Era perfettamente conscio di quanto il vegetarismo sia in stretto
rapporto con i problemi morali e religiosi e della necessità che
l’universo dei nostri rapporti con gli animali debba essere modificato
in tutte le sue manifestazioni: se è doveroso non nutrirsi di
animali, è consequenziale la condanna delle pellicce come abbigliamento,
della caccia, della vivisezione, della tauromachia, dell’uso degli
animali sulle scene, nei circhi, negli zoo.

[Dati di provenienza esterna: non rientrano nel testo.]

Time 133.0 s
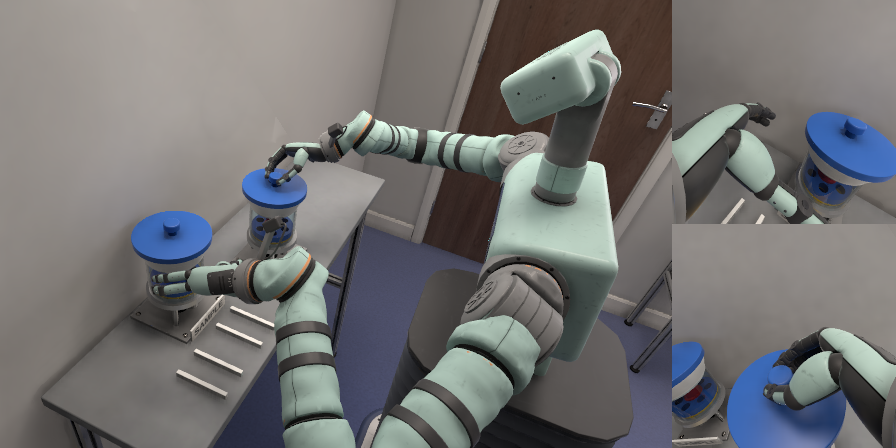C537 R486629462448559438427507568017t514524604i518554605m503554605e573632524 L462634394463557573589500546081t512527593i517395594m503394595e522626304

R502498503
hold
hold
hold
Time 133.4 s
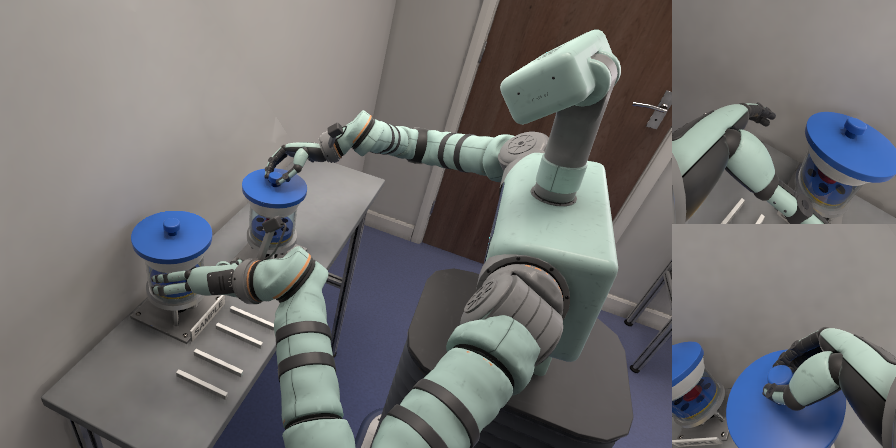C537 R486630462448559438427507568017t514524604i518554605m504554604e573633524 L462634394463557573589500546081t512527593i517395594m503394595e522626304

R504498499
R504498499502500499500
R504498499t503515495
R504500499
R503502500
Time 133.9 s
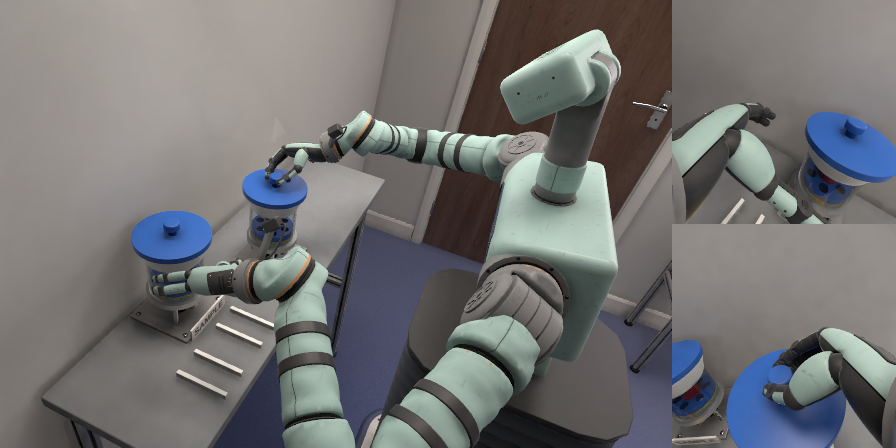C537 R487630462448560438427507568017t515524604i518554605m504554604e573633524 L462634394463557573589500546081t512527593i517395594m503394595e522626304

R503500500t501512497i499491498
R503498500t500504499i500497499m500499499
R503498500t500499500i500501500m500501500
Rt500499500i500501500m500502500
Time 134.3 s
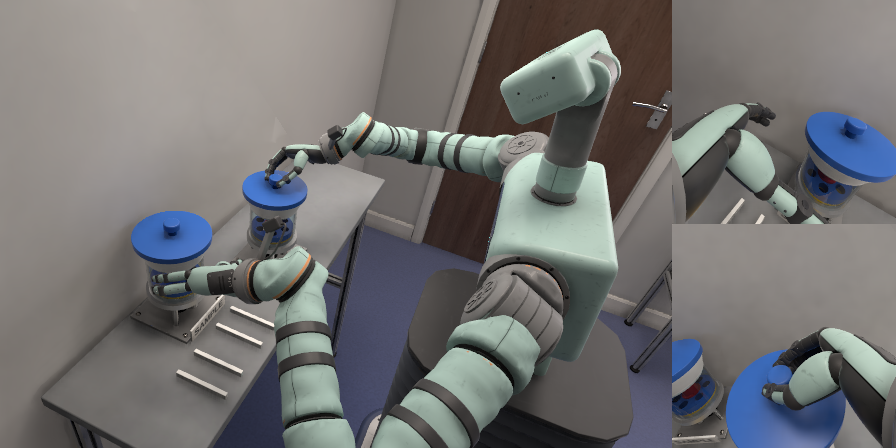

La sua perorazione di un diverso approccio con il mondo degli
animali, pur contenendo elementi di compassione nei loro confronti, li
travalicava con un pensiero che contemplava un cambiamento esistenziale,
vicino all’approccio orientale, buddista, jainista, delle filosofie
sviluppatesi a contatto con la natura, che hanno inserito gli animali
nel proprio universo.
Un pensiero quindi, quello di Capitini, che si mostra, anche in questo campo, lapidario, rivoluzionario, estraneo a edulcorazioni e mitigazioni atte a renderlo accettabile da una opinione pubblica del tutto impreparata ad accogliere idee in grado di capovolgere tante certezze e luoghi comuni.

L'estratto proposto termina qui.